Each parameter's claimed direction is its dominant posterior side relative to
null.value (or the side set by direction); parameters are
ordered by decreasing pd, and joint_cum is the cumulative joint
posterior probability that the strongest \(k\) claims hold simultaneously.
It is computed directly from the draws by intersecting the per-draw
directional events, so it reflects the posterior dependence among parameters;
\(1 - \) joint_cum is the posterior probability that at least one of
those \(k\) claims is mis-signed (a family-wise, Type S, statement).

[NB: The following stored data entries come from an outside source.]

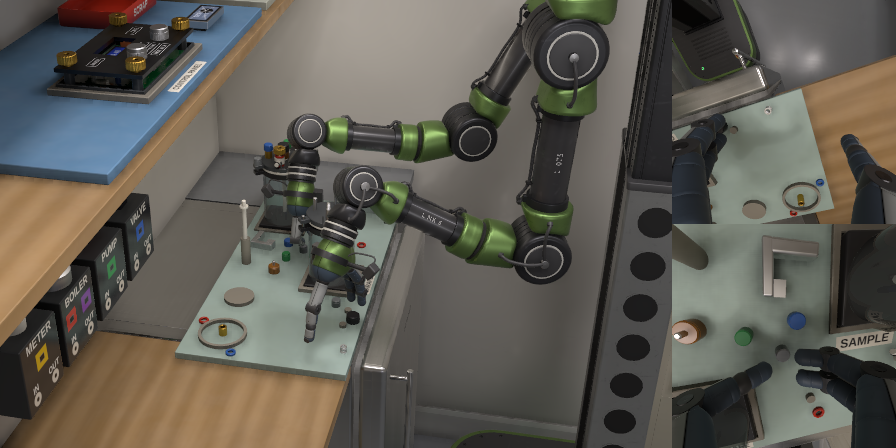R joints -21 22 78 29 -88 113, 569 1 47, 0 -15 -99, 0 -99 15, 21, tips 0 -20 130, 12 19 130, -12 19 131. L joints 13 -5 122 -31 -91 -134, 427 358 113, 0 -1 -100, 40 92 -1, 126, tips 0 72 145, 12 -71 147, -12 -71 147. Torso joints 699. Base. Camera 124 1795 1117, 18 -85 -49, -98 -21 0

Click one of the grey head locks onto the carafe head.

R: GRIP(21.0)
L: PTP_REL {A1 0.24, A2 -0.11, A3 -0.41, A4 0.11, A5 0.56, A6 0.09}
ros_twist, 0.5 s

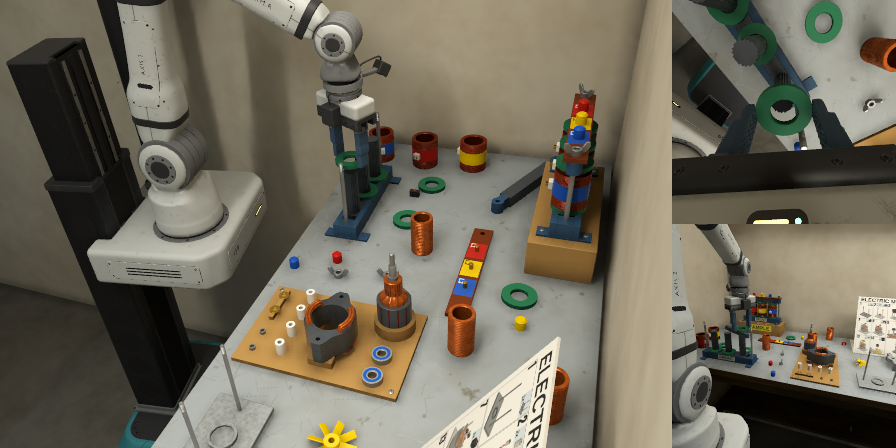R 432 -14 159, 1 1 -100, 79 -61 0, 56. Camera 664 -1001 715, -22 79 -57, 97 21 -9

Simultaneous credible intervals (interval = TRUE). Equitailed
intervals calibrated so that all parameters lie within their bounds
simultaneously with probability prob, via the quantile-based
simultaneous credible band. Coverage is set by examining how extreme each draw is across all parameters jointly: for every
draw the minimum (nearer) tail probability across parameters is taken, and the
threshold is the \((1 - \texttt{prob})\)-quantile of these minima. An effect
can be declared when its band excludes the null value. A closely related
implementation is sim.cred.band in the credsubs package
(Schnell et al., 2020).
References
Box, G. E. P., & Tiao, G. C. (1992). Bayesian inference in statistical analysis (1st ed.). Wiley.
Besag, J., Green, P., Higdon, D., & Mengersen, K. (1995). Bayesian computation and stochastic systems. Statistical Science, 10(1), 3–41.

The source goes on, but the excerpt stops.